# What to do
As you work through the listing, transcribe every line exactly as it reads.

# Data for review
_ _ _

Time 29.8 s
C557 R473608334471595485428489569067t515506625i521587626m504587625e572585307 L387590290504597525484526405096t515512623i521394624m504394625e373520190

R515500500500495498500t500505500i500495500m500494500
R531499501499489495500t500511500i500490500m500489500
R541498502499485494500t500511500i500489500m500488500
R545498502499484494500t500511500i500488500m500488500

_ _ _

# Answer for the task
Time 29.8 s
C557 R473608334471595485428489569067t515506625i521587626m504587625e572585307 L387590290504597525484526405096t515512623i521394624m504394625e373520190

R515500500500495498500t500505500i500495500m500494500
R531499501499489495500t500511500i500490500m500489500
R541498502499485494500t500511500i500489500m500488500
R545498502499484494500t500511500i500488500m500488500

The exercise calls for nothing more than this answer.